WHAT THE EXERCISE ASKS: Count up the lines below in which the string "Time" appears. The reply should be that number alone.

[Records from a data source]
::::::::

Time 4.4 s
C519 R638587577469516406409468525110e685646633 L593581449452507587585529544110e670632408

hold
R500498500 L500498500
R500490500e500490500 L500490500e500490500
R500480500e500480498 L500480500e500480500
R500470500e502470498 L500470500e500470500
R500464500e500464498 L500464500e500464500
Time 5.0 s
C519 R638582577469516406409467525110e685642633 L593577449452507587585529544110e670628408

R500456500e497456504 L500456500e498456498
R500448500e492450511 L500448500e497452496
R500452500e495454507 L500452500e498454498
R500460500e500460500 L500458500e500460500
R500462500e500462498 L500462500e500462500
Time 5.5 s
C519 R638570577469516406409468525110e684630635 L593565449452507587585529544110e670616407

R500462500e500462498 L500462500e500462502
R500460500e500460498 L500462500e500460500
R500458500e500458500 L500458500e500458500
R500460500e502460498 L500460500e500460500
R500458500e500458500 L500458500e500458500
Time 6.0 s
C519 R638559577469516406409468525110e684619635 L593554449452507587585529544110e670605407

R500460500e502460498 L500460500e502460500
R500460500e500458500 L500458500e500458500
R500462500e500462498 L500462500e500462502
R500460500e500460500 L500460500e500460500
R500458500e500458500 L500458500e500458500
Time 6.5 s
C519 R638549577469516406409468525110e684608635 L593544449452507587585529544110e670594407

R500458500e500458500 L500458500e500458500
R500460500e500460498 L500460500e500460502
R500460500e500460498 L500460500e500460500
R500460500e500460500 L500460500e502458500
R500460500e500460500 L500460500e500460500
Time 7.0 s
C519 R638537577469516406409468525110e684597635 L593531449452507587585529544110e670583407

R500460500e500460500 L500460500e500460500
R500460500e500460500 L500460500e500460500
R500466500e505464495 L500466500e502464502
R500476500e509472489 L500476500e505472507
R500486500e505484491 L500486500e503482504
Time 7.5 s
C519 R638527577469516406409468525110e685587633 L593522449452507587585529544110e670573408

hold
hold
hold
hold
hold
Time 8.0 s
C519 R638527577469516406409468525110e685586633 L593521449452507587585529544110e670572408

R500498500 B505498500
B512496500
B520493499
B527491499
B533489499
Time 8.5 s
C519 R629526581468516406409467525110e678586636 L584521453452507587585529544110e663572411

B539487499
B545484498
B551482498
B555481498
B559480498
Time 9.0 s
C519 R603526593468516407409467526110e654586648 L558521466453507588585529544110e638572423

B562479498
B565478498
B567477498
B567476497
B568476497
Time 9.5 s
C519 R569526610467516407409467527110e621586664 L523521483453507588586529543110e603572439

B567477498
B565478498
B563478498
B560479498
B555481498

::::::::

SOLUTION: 11